How pressure on banks could slow the economy

The banking sector stress can have an impact on the economy through three main channels: expectations, asset valuations, and bank lending. For businesses that have already been struggling to maintain profit margins, the change in expectations can accelerate layoffs. For households, the expectations channel is usually short-lived unless job losses accumulate. If unemployment starts to rise, consumption will weaken, exacerbating firm profitability issues.

Regarding asset valuations, with the regional bank stress, it became clear that the banking sector has been sitting on large unrealized losses. Deposit flight remains a risk, and banks have been raising deposit rates. Bank funding costs in retail as well as in wholesale markets have risen. Higher credit spreads and, hence, lower interest-rate margins, mean lower bond and equity values for financial institutions. Policymakers can intervene to restore financial stability, but as the Credit Suisse case shows, policy interventions may require private sector participation along the way. Financial stability can be maintained, but bank assets have to reflect higher risks and lower future earnings.

While financial institutions’ bond and equity prices have come down, they do not seem to reflect an extended period of low profitability or higher regulation. While the current stress might be focused on small banks, banks of all sizes will be raising deposit rates to some degree, subject to more regulation, and paying for the increased cost of deposit guarantee insurance. Despite that, the market expectations of future earnings slowdown in financials have so far been in line with the other sectors.

A swift policy response can contain consumer and business expectations, and individual bank asset prices might have already priced in risks, but the recent developments are still likely to have a notable impact on the bank lending channel. Higher deposit rates and the necessity of recognizing the unrealized losses — whether sooner or later — have raised the credit spreads and reduced equity values. Declining interest-rate margins, along with the deteriorating outlook, are likely to make banks more cautious in lending. Lending capacity could be significantly impaired for smaller banks in particular.

Figure 2. Stress on banks can slow lending, but capital markets matter more

Share (in %) of U.S. bank lending in global capital

Sources: Federal Reserve Board, Bloomberg, and Putnam calculations.

Nobody knows how much of a tightening the banking stress will cause; only data will reveal over time. The impact of credit tightening might turn out less than feared. Bank funding costs might stay high, and the small-bank credit channel can be damaged, but large banks might take over some responsibility and extend credit while capital markets stay open.
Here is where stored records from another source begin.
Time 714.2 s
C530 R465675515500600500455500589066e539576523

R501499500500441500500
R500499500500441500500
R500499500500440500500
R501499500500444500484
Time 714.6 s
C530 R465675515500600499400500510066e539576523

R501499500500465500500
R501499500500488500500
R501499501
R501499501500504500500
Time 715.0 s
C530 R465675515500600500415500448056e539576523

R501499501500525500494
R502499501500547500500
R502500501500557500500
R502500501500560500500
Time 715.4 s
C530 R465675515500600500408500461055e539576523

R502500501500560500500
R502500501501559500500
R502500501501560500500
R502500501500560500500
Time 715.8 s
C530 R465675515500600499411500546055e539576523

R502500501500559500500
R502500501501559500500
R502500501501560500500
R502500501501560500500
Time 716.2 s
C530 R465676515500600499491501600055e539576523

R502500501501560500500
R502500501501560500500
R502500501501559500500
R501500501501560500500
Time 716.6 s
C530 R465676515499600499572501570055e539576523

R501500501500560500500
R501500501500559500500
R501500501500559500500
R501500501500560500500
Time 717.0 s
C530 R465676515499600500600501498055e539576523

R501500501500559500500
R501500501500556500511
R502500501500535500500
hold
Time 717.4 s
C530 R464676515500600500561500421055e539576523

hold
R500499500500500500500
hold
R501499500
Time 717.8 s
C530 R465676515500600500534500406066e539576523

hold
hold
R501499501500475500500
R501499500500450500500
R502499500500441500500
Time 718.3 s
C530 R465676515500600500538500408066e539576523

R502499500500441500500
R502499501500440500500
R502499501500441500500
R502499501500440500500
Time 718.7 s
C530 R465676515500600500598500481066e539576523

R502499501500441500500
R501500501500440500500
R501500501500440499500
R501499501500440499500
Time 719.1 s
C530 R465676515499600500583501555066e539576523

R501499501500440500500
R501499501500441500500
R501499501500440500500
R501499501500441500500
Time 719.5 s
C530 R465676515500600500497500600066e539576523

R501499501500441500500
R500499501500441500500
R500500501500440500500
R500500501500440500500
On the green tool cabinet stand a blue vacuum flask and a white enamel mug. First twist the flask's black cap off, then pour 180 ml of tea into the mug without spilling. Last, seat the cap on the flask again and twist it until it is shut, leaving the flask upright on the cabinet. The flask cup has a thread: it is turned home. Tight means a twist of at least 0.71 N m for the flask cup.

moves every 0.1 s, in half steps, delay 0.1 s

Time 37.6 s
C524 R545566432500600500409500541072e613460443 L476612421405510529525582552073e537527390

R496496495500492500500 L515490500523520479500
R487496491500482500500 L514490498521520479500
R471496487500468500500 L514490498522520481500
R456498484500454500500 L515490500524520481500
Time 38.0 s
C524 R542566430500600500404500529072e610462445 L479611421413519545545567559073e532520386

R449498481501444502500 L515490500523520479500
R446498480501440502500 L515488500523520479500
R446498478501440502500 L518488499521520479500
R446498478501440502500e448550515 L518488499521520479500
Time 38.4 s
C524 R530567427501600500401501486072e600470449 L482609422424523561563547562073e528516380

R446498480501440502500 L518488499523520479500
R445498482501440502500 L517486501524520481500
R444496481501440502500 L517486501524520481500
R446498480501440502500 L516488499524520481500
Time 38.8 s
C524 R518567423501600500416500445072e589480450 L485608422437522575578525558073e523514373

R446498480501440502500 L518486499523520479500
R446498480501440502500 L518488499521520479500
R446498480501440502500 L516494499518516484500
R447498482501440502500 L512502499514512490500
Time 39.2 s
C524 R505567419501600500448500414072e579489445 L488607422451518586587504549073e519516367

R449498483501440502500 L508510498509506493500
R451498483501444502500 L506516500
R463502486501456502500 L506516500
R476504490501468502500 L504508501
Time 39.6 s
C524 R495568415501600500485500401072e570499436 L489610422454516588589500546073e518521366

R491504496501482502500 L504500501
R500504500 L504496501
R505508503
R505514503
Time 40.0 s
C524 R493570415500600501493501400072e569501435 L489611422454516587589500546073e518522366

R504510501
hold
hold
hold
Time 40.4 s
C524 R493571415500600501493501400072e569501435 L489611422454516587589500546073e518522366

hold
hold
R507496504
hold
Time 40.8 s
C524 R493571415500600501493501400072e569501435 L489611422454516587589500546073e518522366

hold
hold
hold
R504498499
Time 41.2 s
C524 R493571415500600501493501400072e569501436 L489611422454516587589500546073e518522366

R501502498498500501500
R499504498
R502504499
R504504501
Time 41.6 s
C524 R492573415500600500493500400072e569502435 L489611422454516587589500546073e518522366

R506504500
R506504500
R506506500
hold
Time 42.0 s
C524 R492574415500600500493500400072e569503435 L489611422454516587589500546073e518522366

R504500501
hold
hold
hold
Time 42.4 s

If the impact of the bank credit channel on the overall economy happens to be small, rates stay high for longer.

The outlook for Fed policy

In our opinion, the appropriate stance for the Fed, at this point, is to maintain high rates while avoiding forward guidance as much as possible, because the level of uncertainty is high. Whether the Fed can do that is a question: The Open Market Committee desires a soft landing and is worried about a recession.

If the Fed quickly eases the policy as the markets priced in March, equity and bond prices will rise, financial conditions will loosen, and banking sector unrealized losses will ease, but sticky inflation is likely to stay. If the U.S. recession does not arrive quickly, the Fed and markets will have to, once again, face the reality of high inflation. Alan Greenspan made this mistake in 1998 by easing after Long Term Capital Management (LTCM) collapsed and had to go back to tightening policy later, which brought an end to the dot-com bubble and the economic expansion. Even Paul Volcker made a similar mistake in 1980 by easing too quickly when the U.S. economy entered a recession that was not deep enough to kill off inflation. Volcker quickly reverted to hiking, inflicting another recession to end inflation.

The Powell Fed can make similar mistakes but can revert to tightening more quickly than Greenspan and Volcker did. The Fed may not need to hike more but may need to keep rates high for longer. Some communication mistakes are possible down the road, but we believe the Fed is likely to make the right decision in the end.